3. A method as said forth in claim 1, wherein in step (b) said oxidation reactor is a vertical, cylindrical or rectangular furnace made of steel shell and refractories, equipped with tuyeres injecting air or the mix of fuel and air. The furnace has siphon or inclined tapping hole for continuous evacuation of oxidized copper and tapping hole for continuous tapping out of refining slag. The furnace is filled by packed bed of ceramic grains, or another chemically neutral grains, size of 2 - 100 mm in diameter.

4. A method as said forth in claim 1 and claim 3, said the oxidation furnace is equipped with bean and charging system for fluxes addition and system of reaction gases evacuation to the stack.

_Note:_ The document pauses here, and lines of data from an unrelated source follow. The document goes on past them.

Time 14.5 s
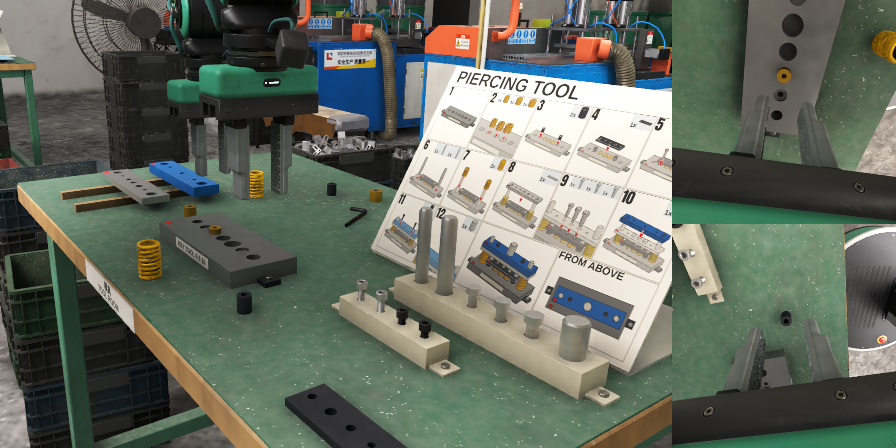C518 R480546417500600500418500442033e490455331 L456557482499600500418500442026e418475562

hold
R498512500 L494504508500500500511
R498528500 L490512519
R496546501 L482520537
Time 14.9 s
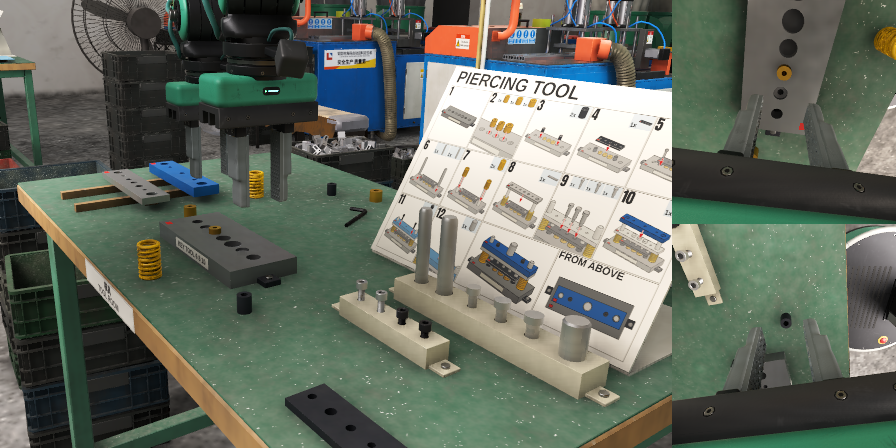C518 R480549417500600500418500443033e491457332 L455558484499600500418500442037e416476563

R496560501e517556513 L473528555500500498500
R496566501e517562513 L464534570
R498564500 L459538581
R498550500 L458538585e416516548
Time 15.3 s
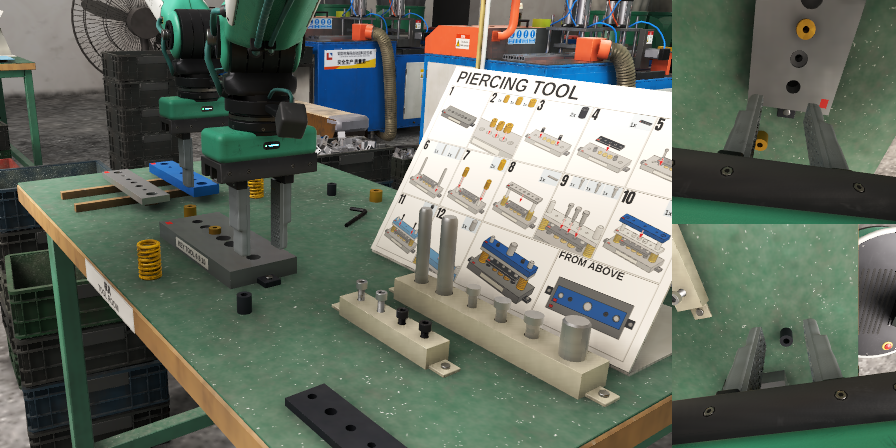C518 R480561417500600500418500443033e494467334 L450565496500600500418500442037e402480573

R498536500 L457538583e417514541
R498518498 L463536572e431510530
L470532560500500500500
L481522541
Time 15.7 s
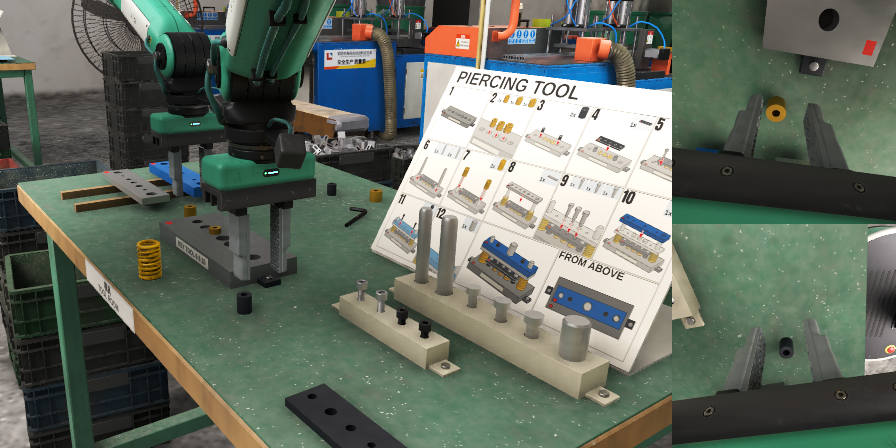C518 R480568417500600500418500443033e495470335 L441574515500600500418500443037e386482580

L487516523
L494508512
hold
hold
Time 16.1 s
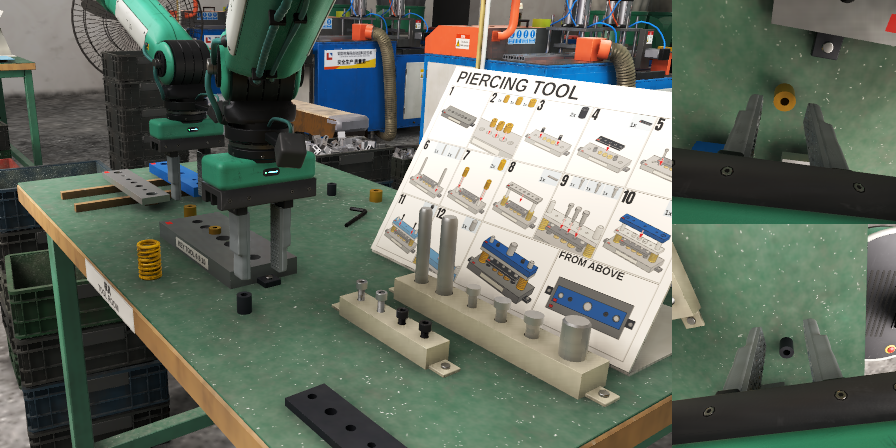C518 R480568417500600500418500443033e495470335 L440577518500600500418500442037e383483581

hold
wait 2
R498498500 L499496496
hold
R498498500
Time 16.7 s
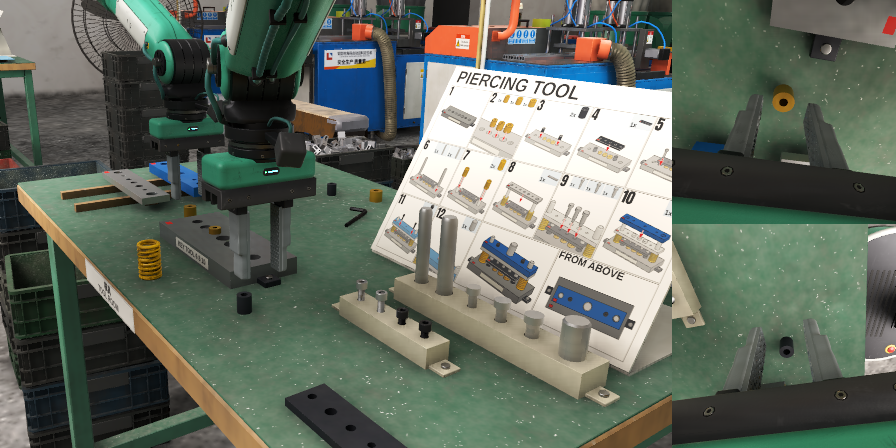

5. A method as said forth in claim 1 and claim 3, said oxidized copper and slag flows downwards creating after phase separation two layers on the furnace hearth. Slag and copper are evacuated through siphon and tapping hole. Optionally, the oxidized copper can be tapped out together and the separation can be carried out in a launder-settler. A method as said forth in claim 1, wherein in step (e) said reduction furnace is a vertical, cylindrical or rectangular furnace made of steel shell and refractories, equipped with tuyeres injecting air or the mix of fuel and air. The furnace has siphon or inclined tapping hole for continuous evacuation of reduced copper. The furnace is filled by packed bed of charcoal grains, or coke grains of low sulphur content, size of 2 - 100 mm in diameter.